Photo : Michelin Motorsport
L’habitué
Avec Pirro, Lorenzo Savadori est le plus connu des pilotes d’essais. L’Italien multiplie les piges pour Aprilia depuis 2020, et parvient, quelque fois, à tirer son épingle du jeu. À déjà 32 ans, on ne peut pas lui demander d’égaler Marco Bezzecchi, certes, d’autant plus que son travail se concentre, lui aussi, sur de nouvelles pièces. Cependant, cette saison, plus que les autres, il avait l’occasion de se démarquer un tant soit peu : il a participé à 13 Grands Prix, c’est plus que l’officiel Jorge Martin à qui il doit ses remplacements. Il n’a marqué « que » huit points, certes, mais les progrès récents d’Aprilia montrent clairement qu’il est une référence parmi les pilotes d’essais. Je me souviens quand tout le monde félicitait – à juste titre, d’ailleurs – Dani Pedrosa pour son job chez KTM, mais, à bien des égards, Aprilia a plus progressé sur la même période que la firme de Mattighofen, en partie grâce au retour d’informations de Savadori.

Photo : Michelin Motorsport
Le couteau suisse japonais
Takaaki Nakagami, en retraite « officielle » depuis la fin de la saison 2024, a lui aussi fait quelques apparitions. De ce que l’on comprend, il est le pont entre le Japon et l’Europe pour le développement de la moto, un poste à responsabilité. Je n’ai jamais été particulièrement fan du Japonais, ni même été impressionné par son talent, mais force est de constater qu’il s’en sort pas trop mal cette année. Appelé une fois chez LCR, une fois dans l’équipe d’usine pour remplacer Marini et deux fois dans l’équipe test, ce couteau suisse a réussi à tirer son épingle du jeu en France, dans des conditions dantesques. La victoire de Zarco vous l’a fait oublier, mais « Taka » termine sixième de cette course ! Il s’agit de sa seule entrée dans les points en 2025, mais ça lui suffit pour scorer 10 unités, et terminer à la 23e place du général.

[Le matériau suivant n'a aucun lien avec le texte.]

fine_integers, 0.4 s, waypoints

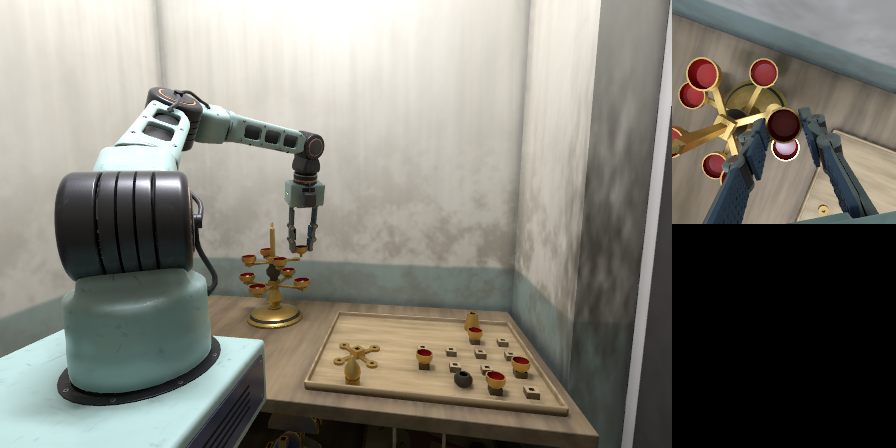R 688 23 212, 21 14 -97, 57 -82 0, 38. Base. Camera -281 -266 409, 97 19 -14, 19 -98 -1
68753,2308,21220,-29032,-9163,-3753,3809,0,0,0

Photo : Michelin Motorsport
Comment fait-il ?
Dernier sujet du jour, et pas des moindres : Pol Espargaro. Avec 29 points marqués en cinq courses, l’Espagnol m’a bluffé. Il est le mieux classé des remplaçants/wild-cards, de loin, et cela s’est vu en piste. Pour son grand retour en Tchéquie, à la place de Maverick Vinales chez Tech3, il est tout de suite entré dans le top 10, en Sprint comme en GP. Il était même huitième du GP en Hongrie, deux manches plus tard ! Sa vitesse lui a permis de réclamer haut et fort une place sur la grille dans les médias, ou alors, à défaut, une très belle offre d’une équipe WSBK. Même si c’était beaucoup plus compliqué en 2023 lors de sa dernière saison complète, il faut reconnaître que « Pollycio », à 34 ans, jouit encore d’une très belle pointe de vitesse.
Conclusion
Je tire mon chapeau à ces pilotes parfois appelés en dernière minute. La pression inhérente à ce métier doit être décuplée quand on ne prend pas régulièrement part aux courses, et tous s’en sont bien sortis cette année, avec une mention pour Pol Espargaro, toujours très affûté.
Qu’avez-vous pensé des remplaçants cette saison ? Dites-le-moi en commentaires !
Pour rappel, cet article ne reflète que la pensée de son auteur, et pas de l’entièreté de la rédaction.